Using Field Agents to Quicken Claims Process


Ideas for improving the process coming out of the Gulf Coast Claims Facility continue to surface, and one of them involves a less centralized approach – in effect, allowing field agents to immediately process smaller claims, like those under $10,000. BP actually did that, but Kenneth Feinberg’s approach has been more top-down, using the field offices merely as data-collection facilities.

The Press-Register quotes resident Tom Lyles, a veteran of previous Gulf disasters (e.g., hurricanes) saying: “…they need to have, at the local claims centers, people on the ground who have checks available and enough training to know how to evaluate these claims…some of the more complex business claims need to go up the line, but some of them don’t…if you don’t have a field guy there who can evaluate claims for $10,000 or less, you don’t have the right people.”

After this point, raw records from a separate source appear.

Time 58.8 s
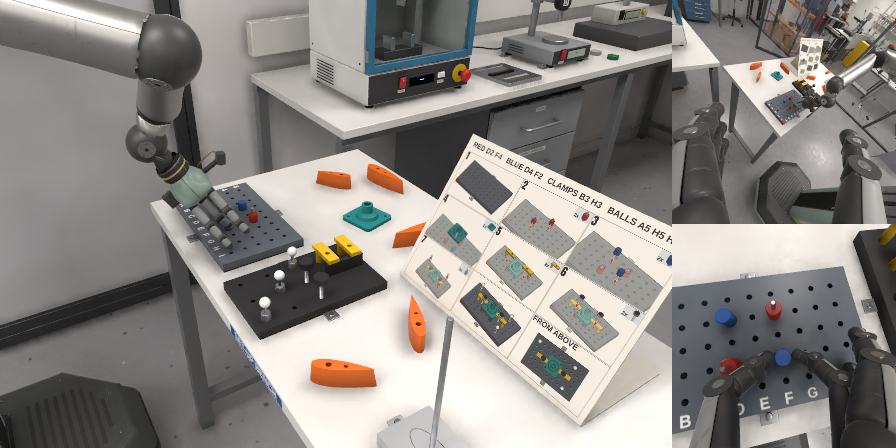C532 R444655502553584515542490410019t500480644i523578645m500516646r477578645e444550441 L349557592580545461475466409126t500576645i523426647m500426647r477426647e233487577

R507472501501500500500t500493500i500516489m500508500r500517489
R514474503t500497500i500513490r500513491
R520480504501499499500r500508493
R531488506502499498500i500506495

Mr. Feinberg continues to insist that the real success of the claims-payment process is in the long-term fairness and generosity. “The real, main battle is going to be the final payment and how these people are going to be treated, how generous you’re going to be and how fair,” Mr. Feinberg said. “That is the true test of the program…. If you make mistakes at the end, there’s no Act II.”

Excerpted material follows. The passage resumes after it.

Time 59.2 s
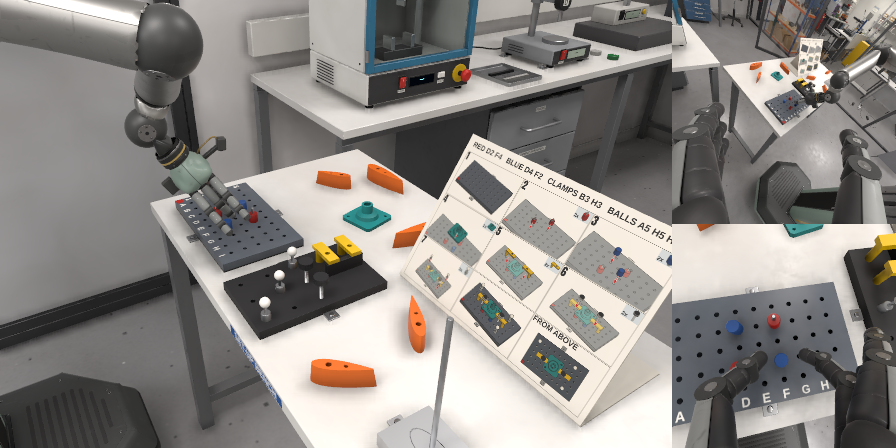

Well, there’s not going to be an “Act II” for a lot of Gulf residents. And Mr. Feinberg’s emphasis on caution might have been applicable in the previous situations he’s worked in, when maybe insurance claims and other money was available and the financial impacts were different. But in this case, many of those seeking what BP owes them will be out of business way, way before they see any money.

And let us again remind everyone who will listen: Most of the checks being written are for pennies on the dollar of the damages people claimed. That means people had the documentation to get a payment, but that somebody – clearly not somebody at the local offices – somehow made a decision that some of the claims were valid and some were not.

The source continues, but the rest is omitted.